Gaussian random fields
are stochastic processes/fields with jointly Gaussian
distributions of observations.
While “Gaussian process regression” is not wrong *per se*, there is a common convention in stochastic process theory (and also in pedagogy) to use *process* to talk about some notionally time-indexed process and *field* to talk about ones that have a some space-like index without a presumption of an arrow of time.
This leads to much confusion, because Gaussian *field* regression is what we usually want to talk about here. Gaussian processes do not presume an arrow of time.
Although they can use one.
Regardless, hereafter I’ll use “field” and “process” interchangeably.

In machine learning, Gaussian fields are used often as a means of regression or classification, since it is fairly easy to conditionalize a Gaussian field on data and produce a posterior distribution over functions. They provide nonparametric method of inferring regression functions, with a conveniently Bayesian interpretation and reasonably elegant learning and inference steps. I would further add that this is the crystal meth of machine learning methods, in terms of the addictiveness, and of the passion of the people who use it.

The central trick is using a clever union of
Hilbert spaces and probability
to give a probabilistic interpretation of
functional regression as a kind of
nonparametric Bayesian posterior inference via
representer theorems
where one gets posterior distributions over functions.
Regression using Gaussian processes is common
e.g. spatial statistics
where it arises as *kriging*.
Cressie (1990) traces a history of this idea via Matheron (1963a), to works of Krige (1951).

This web site aims to provide an overview of resources concerned with probabilistic modeling, inference and learning based on Gaussian processes. Although Gaussian processes have a long history in the field of statistics, they seem to have been employed extensively only in niche areas. With the advent of kernel machines in the machine learning community, models based on Gaussian processes have become commonplace for problems of regression (kriging) and classification as well as a host of more specialized applications.
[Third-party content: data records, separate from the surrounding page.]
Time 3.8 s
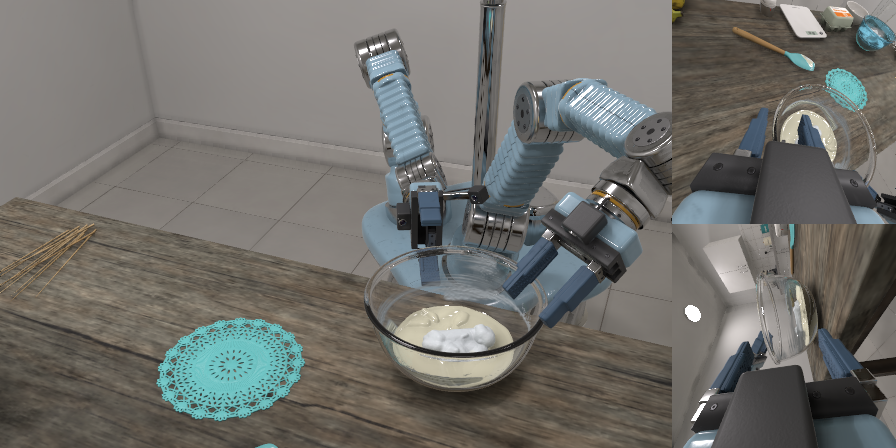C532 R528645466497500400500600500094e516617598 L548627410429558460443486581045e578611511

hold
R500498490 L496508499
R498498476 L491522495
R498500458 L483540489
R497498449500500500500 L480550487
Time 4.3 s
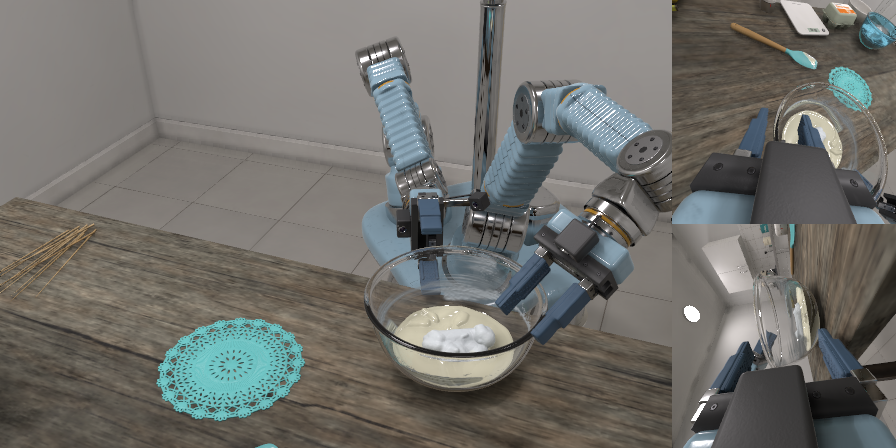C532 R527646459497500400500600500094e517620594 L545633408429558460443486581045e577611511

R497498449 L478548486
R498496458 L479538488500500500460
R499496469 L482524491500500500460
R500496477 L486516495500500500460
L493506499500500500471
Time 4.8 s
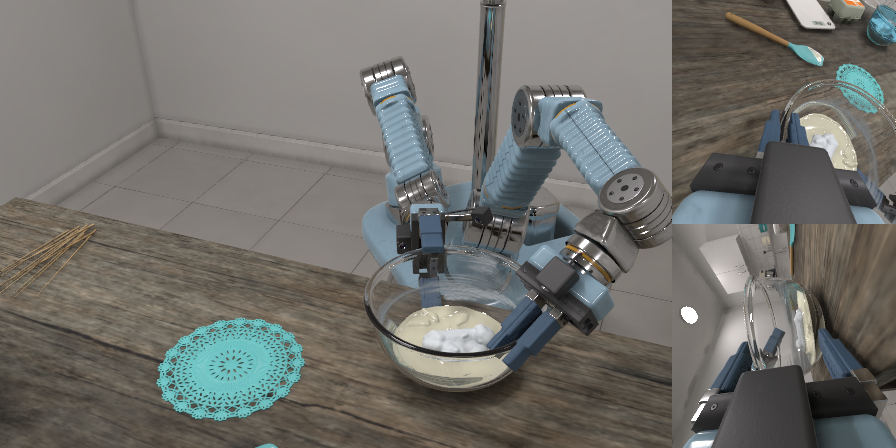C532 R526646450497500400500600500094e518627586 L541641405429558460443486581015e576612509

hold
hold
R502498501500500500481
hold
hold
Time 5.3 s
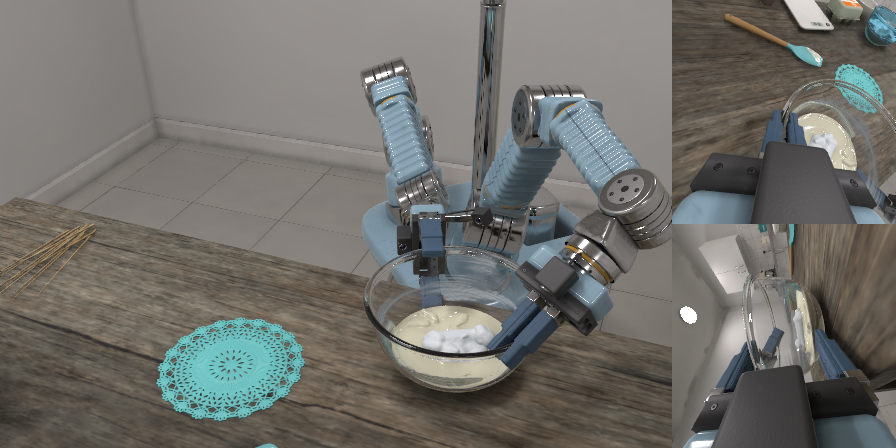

I’ve not been enthusiastic about these in the past. It’s nice to have a principled nonparametric Bayesian formalism, but it has always seemed pointless having a formalism that is so computationally demanding that people don’t try to use more than a thousand data points, or spend most of a paper working out how to approximate this simple elegant model with a complex messy model.

However, perhaps I should be persuaded by tricks such as AutoGP (Krauth et al. 2016) which breaks some computational deadlocks by clever use of inducing variables and variational approximation to produce a compressed representation of the data with tractable inference and model selection, including kernel selection, and doing the whole thing in many dimensions simultaneously. There are other clever tricks like this one, e.g (Saatçi 2012) shows how to use a lattice structure for observations to make computation cheap.

## Quick intro

I am not the right guy to provide the canonical introduction, because it already exists. Specifically, the canonical introduction is Rasmussen and Williams (2006). But here is a quick simple special case sufficient to start from.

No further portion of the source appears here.